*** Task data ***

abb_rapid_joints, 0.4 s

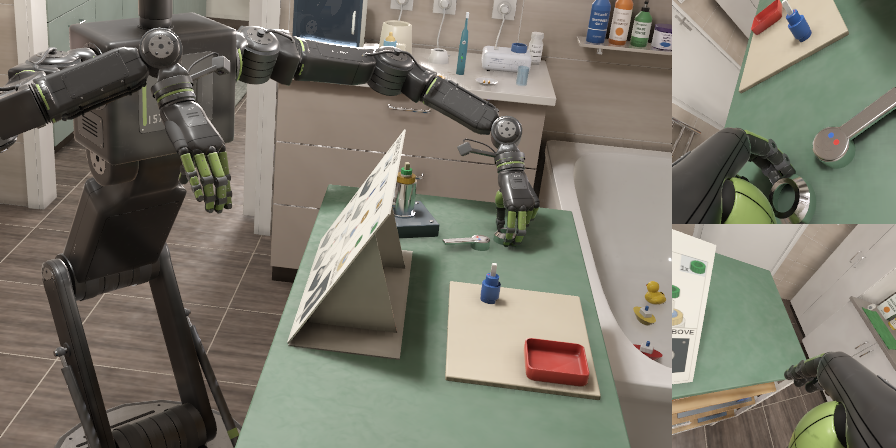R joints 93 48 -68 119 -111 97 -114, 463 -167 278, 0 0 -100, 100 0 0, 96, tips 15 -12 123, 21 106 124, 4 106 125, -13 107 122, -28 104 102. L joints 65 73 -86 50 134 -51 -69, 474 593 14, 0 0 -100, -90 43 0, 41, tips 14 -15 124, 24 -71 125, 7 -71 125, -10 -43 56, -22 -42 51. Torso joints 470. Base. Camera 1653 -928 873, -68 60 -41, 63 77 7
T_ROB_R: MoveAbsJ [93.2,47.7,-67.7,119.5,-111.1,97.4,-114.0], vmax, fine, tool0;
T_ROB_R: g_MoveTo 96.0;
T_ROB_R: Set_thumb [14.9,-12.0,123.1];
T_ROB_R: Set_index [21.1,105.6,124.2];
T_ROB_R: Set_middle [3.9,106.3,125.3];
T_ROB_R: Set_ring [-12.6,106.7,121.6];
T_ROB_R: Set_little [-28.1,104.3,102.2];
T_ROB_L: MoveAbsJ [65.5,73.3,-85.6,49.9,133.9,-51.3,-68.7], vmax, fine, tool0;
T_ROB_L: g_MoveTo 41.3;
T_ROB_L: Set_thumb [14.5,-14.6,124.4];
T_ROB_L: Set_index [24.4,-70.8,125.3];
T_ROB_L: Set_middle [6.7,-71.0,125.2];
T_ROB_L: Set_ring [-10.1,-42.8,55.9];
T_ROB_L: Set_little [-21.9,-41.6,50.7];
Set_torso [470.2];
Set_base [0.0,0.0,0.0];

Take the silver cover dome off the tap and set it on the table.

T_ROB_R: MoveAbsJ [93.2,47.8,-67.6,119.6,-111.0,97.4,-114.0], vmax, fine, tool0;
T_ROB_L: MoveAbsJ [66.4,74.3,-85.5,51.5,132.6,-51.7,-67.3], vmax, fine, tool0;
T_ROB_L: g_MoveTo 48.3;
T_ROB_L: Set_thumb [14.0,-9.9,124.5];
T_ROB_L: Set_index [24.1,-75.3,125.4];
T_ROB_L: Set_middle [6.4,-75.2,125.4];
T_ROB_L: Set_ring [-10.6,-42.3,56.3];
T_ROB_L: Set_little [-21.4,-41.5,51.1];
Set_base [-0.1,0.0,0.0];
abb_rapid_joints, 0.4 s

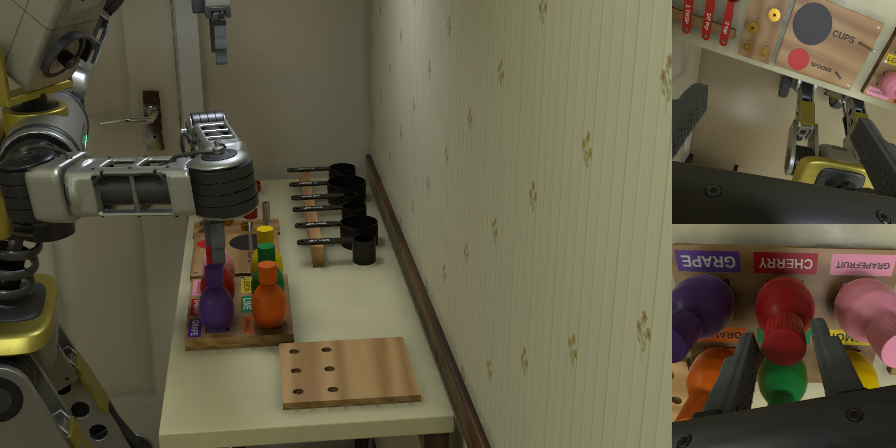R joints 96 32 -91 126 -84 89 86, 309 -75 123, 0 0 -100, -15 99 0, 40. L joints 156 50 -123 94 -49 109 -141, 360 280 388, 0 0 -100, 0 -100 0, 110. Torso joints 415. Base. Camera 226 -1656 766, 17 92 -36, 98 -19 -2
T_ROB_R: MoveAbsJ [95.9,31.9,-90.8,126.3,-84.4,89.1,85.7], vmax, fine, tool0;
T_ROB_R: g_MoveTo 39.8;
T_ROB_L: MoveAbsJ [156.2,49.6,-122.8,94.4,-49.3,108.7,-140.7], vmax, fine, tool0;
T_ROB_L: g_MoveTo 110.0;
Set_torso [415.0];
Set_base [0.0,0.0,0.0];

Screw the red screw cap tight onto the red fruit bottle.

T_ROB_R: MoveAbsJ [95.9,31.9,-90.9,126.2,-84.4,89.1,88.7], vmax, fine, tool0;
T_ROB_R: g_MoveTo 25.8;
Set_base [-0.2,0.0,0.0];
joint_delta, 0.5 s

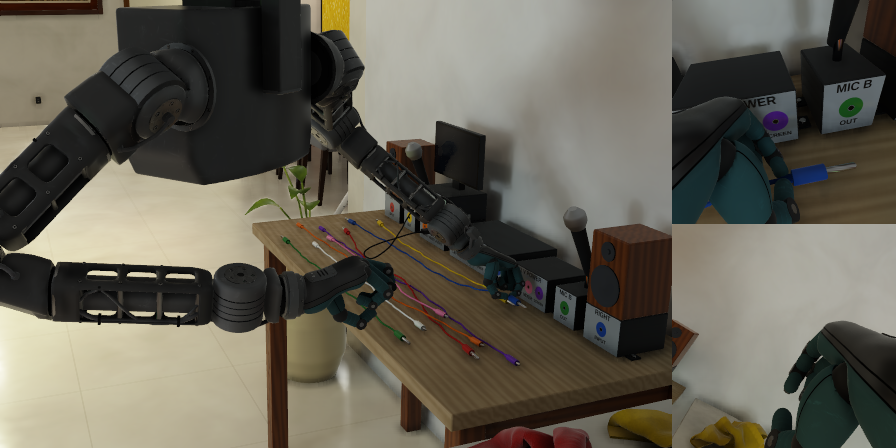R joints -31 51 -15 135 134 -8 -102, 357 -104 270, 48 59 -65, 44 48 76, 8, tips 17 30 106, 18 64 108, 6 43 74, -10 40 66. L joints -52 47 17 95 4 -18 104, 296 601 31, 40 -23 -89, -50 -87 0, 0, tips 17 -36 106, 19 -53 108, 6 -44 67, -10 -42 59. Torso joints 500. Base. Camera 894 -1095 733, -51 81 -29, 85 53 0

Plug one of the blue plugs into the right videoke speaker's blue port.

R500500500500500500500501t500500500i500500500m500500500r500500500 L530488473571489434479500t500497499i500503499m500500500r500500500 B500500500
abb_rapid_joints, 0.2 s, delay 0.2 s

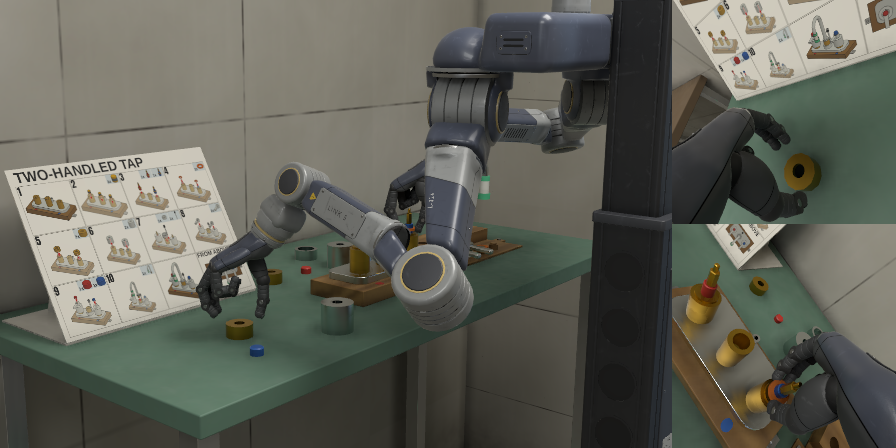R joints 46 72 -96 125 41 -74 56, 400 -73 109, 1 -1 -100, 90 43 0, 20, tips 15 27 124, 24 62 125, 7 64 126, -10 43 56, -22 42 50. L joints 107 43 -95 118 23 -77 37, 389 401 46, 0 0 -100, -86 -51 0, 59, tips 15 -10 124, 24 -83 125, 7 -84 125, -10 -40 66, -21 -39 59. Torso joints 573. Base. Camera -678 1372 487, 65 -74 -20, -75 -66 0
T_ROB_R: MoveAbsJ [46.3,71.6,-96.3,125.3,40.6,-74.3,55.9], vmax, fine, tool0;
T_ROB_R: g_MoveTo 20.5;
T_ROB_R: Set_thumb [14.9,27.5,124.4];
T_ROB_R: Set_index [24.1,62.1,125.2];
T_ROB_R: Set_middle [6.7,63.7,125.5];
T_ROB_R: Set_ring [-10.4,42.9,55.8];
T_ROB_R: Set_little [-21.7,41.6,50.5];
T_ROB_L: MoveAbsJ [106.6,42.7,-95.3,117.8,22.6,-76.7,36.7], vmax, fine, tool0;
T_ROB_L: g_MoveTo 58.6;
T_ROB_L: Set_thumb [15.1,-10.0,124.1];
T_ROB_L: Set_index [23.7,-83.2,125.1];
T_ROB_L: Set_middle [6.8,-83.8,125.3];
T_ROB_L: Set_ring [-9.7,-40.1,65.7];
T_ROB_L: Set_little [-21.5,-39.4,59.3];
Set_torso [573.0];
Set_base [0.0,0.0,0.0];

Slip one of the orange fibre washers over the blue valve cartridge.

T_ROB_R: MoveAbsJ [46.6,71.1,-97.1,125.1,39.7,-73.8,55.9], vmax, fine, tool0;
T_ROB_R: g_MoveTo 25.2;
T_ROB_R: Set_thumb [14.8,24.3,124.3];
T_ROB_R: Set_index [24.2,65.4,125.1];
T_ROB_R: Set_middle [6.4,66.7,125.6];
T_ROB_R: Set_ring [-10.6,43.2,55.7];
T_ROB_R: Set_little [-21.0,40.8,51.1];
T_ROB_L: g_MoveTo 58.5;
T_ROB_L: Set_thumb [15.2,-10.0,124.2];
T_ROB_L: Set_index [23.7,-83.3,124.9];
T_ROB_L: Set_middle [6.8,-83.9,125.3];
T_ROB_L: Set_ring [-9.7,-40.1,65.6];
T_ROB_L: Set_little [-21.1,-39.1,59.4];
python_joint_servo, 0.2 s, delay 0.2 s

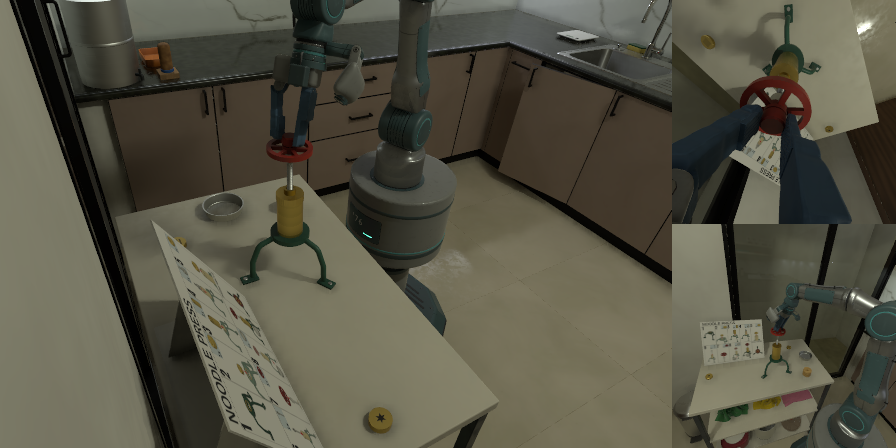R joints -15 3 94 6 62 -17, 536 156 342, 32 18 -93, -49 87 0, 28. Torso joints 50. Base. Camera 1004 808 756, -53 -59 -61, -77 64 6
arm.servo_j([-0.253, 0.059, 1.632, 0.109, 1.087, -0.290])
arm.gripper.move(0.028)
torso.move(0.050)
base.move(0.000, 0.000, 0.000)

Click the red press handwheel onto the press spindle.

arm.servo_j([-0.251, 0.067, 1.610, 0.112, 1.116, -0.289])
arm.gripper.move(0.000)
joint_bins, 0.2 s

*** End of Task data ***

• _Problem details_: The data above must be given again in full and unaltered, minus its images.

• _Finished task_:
abb_rapid_joints, 0.4 s

R joints 93 48 -68 119 -111 97 -114, 463 -167 278, 0 0 -100, 100 0 0, 96, tips 15 -12 123, 21 106 124, 4 106 125, -13 107 122, -28 104 102. L joints 65 73 -86 50 134 -51 -69, 474 593 14, 0 0 -100, -90 43 0, 41, tips 14 -15 124, 24 -71 125, 7 -71 125, -10 -43 56, -22 -42 51. Torso joints 470. Base. Camera 1653 -928 873, -68 60 -41, 63 77 7
T_ROB_R: MoveAbsJ [93.2,47.7,-67.7,119.5,-111.1,97.4,-114.0], vmax, fine, tool0;
T_ROB_R: g_MoveTo 96.0;
T_ROB_R: Set_thumb [14.9,-12.0,123.1];
T_ROB_R: Set_index [21.1,105.6,124.2];
T_ROB_R: Set_middle [3.9,106.3,125.3];
T_ROB_R: Set_ring [-12.6,106.7,121.6];
T_ROB_R: Set_little [-28.1,104.3,102.2];
T_ROB_L: MoveAbsJ [65.5,73.3,-85.6,49.9,133.9,-51.3,-68.7], vmax, fine, tool0;
T_ROB_L: g_MoveTo 41.3;
T_ROB_L: Set_thumb [14.5,-14.6,124.4];
T_ROB_L: Set_index [24.4,-70.8,125.3];
T_ROB_L: Set_middle [6.7,-71.0,125.2];
T_ROB_L: Set_ring [-10.1,-42.8,55.9];
T_ROB_L: Set_little [-21.9,-41.6,50.7];
Set_torso [470.2];
Set_base [0.0,0.0,0.0];

Take the silver cover dome off the tap and set it on the table.

T_ROB_R: MoveAbsJ [93.2,47.8,-67.6,119.6,-111.0,97.4,-114.0], vmax, fine, tool0;
T_ROB_L: MoveAbsJ [66.4,74.3,-85.5,51.5,132.6,-51.7,-67.3], vmax, fine, tool0;
T_ROB_L: g_MoveTo 48.3;
T_ROB_L: Set_thumb [14.0,-9.9,124.5];
T_ROB_L: Set_index [24.1,-75.3,125.4];
T_ROB_L: Set_middle [6.4,-75.2,125.4];
T_ROB_L: Set_ring [-10.6,-42.3,56.3];
T_ROB_L: Set_little [-21.4,-41.5,51.1];
Set_base [-0.1,0.0,0.0];
abb_rapid_joints, 0.4 s

R joints 96 32 -91 126 -84 89 86, 309 -75 123, 0 0 -100, -15 99 0, 40. L joints 156 50 -123 94 -49 109 -141, 360 280 388, 0 0 -100, 0 -100 0, 110. Torso joints 415. Base. Camera 226 -1656 766, 17 92 -36, 98 -19 -2
T_ROB_R: MoveAbsJ [95.9,31.9,-90.8,126.3,-84.4,89.1,85.7], vmax, fine, tool0;
T_ROB_R: g_MoveTo 39.8;
T_ROB_L: MoveAbsJ [156.2,49.6,-122.8,94.4,-49.3,108.7,-140.7], vmax, fine, tool0;
T_ROB_L: g_MoveTo 110.0;
Set_torso [415.0];
Set_base [0.0,0.0,0.0];

Screw the red screw cap tight onto the red fruit bottle.

T_ROB_R: MoveAbsJ [95.9,31.9,-90.9,126.2,-84.4,89.1,88.7], vmax, fine, tool0;
T_ROB_R: g_MoveTo 25.8;
Set_base [-0.2,0.0,0.0];
joint_delta, 0.5 s

R joints -31 51 -15 135 134 -8 -102, 357 -104 270, 48 59 -65, 44 48 76, 8, tips 17 30 106, 18 64 108, 6 43 74, -10 40 66. L joints -52 47 17 95 4 -18 104, 296 601 31, 40 -23 -89, -50 -87 0, 0, tips 17 -36 106, 19 -53 108, 6 -44 67, -10 -42 59. Torso joints 500. Base. Camera 894 -1095 733, -51 81 -29, 85 53 0

Plug one of the blue plugs into the right videoke speaker's blue port.

R500500500500500500500501t500500500i500500500m500500500r500500500 L530488473571489434479500t500497499i500503499m500500500r500500500 B500500500
abb_rapid_joints, 0.2 s, delay 0.2 s

R joints 46 72 -96 125 41 -74 56, 400 -73 109, 1 -1 -100, 90 43 0, 20, tips 15 27 124, 24 62 125, 7 64 126, -10 43 56, -22 42 50. L joints 107 43 -95 118 23 -77 37, 389 401 46, 0 0 -100, -86 -51 0, 59, tips 15 -10 124, 24 -83 125, 7 -84 125, -10 -40 66, -21 -39 59. Torso joints 573. Base. Camera -678 1372 487, 65 -74 -20, -75 -66 0
T_ROB_R: MoveAbsJ [46.3,71.6,-96.3,125.3,40.6,-74.3,55.9], vmax, fine, tool0;
T_ROB_R: g_MoveTo 20.5;
T_ROB_R: Set_thumb [14.9,27.5,124.4];
T_ROB_R: Set_index [24.1,62.1,125.2];
T_ROB_R: Set_middle [6.7,63.7,125.5];
T_ROB_R: Set_ring [-10.4,42.9,55.8];
T_ROB_R: Set_little [-21.7,41.6,50.5];
T_ROB_L: MoveAbsJ [106.6,42.7,-95.3,117.8,22.6,-76.7,36.7], vmax, fine, tool0;
T_ROB_L: g_MoveTo 58.6;
T_ROB_L: Set_thumb [15.1,-10.0,124.1];
T_ROB_L: Set_index [23.7,-83.2,125.1];
T_ROB_L: Set_middle [6.8,-83.8,125.3];
T_ROB_L: Set_ring [-9.7,-40.1,65.7];
T_ROB_L: Set_little [-21.5,-39.4,59.3];
Set_torso [573.0];
Set_base [0.0,0.0,0.0];

Slip one of the orange fibre washers over the blue valve cartridge.

T_ROB_R: MoveAbsJ [46.6,71.1,-97.1,125.1,39.7,-73.8,55.9], vmax, fine, tool0;
T_ROB_R: g_MoveTo 25.2;
T_ROB_R: Set_thumb [14.8,24.3,124.3];
T_ROB_R: Set_index [24.2,65.4,125.1];
T_ROB_R: Set_middle [6.4,66.7,125.6];
T_ROB_R: Set_ring [-10.6,43.2,55.7];
T_ROB_R: Set_little [-21.0,40.8,51.1];
T_ROB_L: g_MoveTo 58.5;
T_ROB_L: Set_thumb [15.2,-10.0,124.2];
T_ROB_L: Set_index [23.7,-83.3,124.9];
T_ROB_L: Set_middle [6.8,-83.9,125.3];
T_ROB_L: Set_ring [-9.7,-40.1,65.6];
T_ROB_L: Set_little [-21.1,-39.1,59.4];
python_joint_servo, 0.2 s, delay 0.2 s

R joints -15 3 94 6 62 -17, 536 156 342, 32 18 -93, -49 87 0, 28. Torso joints 50. Base. Camera 1004 808 756, -53 -59 -61, -77 64 6
arm.servo_j([-0.253, 0.059, 1.632, 0.109, 1.087, -0.290])
arm.gripper.move(0.028)
torso.move(0.050)
base.move(0.000, 0.000, 0.000)

Click the red press handwheel onto the press spindle.

arm.servo_j([-0.251, 0.067, 1.610, 0.112, 1.116, -0.289])
arm.gripper.move(0.000)
joint_bins, 0.2 s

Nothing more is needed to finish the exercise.